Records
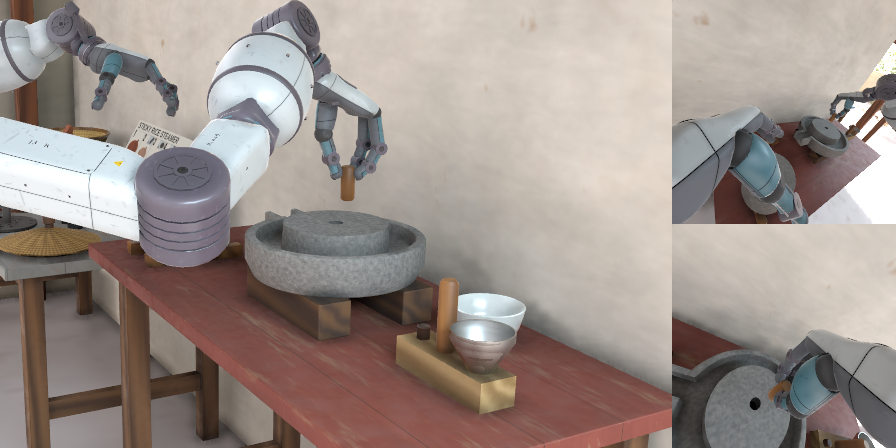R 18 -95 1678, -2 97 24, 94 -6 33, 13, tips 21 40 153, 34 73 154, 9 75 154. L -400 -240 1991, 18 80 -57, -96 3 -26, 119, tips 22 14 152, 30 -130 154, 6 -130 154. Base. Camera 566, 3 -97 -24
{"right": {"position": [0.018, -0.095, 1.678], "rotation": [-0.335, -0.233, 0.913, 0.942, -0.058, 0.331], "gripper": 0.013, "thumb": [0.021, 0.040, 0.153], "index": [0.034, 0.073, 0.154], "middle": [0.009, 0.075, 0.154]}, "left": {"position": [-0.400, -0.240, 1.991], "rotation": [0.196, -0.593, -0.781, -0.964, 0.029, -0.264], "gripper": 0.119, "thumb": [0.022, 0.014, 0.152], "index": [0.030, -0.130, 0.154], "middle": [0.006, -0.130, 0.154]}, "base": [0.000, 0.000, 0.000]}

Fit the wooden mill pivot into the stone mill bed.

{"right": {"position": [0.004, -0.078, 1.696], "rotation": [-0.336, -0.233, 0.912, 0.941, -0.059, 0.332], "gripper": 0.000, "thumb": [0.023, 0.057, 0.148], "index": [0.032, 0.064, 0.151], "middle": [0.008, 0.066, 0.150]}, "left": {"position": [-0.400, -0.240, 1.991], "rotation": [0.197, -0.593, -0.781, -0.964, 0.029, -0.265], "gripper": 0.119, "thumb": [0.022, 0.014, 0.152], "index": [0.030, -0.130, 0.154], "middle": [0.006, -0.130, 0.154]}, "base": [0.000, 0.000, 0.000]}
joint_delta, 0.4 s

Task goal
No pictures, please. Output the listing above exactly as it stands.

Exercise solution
R 18 -95 1678, -2 97 24, 94 -6 33, 13, tips 21 40 153, 34 73 154, 9 75 154. L -400 -240 1991, 18 80 -57, -96 3 -26, 119, tips 22 14 152, 30 -130 154, 6 -130 154. Base. Camera 566, 3 -97 -24
{"right": {"position": [0.018, -0.095, 1.678], "rotation": [-0.335, -0.233, 0.913, 0.942, -0.058, 0.331], "gripper": 0.013, "thumb": [0.021, 0.040, 0.153], "index": [0.034, 0.073, 0.154], "middle": [0.009, 0.075, 0.154]}, "left": {"position": [-0.400, -0.240, 1.991], "rotation": [0.196, -0.593, -0.781, -0.964, 0.029, -0.264], "gripper": 0.119, "thumb": [0.022, 0.014, 0.152], "index": [0.030, -0.130, 0.154], "middle": [0.006, -0.130, 0.154]}, "base": [0.000, 0.000, 0.000]}

Fit the wooden mill pivot into the stone mill bed.

{"right": {"position": [0.004, -0.078, 1.696], "rotation": [-0.336, -0.233, 0.912, 0.941, -0.059, 0.332], "gripper": 0.000, "thumb": [0.023, 0.057, 0.148], "index": [0.032, 0.064, 0.151], "middle": [0.008, 0.066, 0.150]}, "left": {"position": [-0.400, -0.240, 1.991], "rotation": [0.197, -0.593, -0.781, -0.964, 0.029, -0.265], "gripper": 0.119, "thumb": [0.022, 0.014, 0.152], "index": [0.030, -0.130, 0.154], "middle": [0.006, -0.130, 0.154]}, "base": [0.000, 0.000, 0.000]}
joint_delta, 0.4 s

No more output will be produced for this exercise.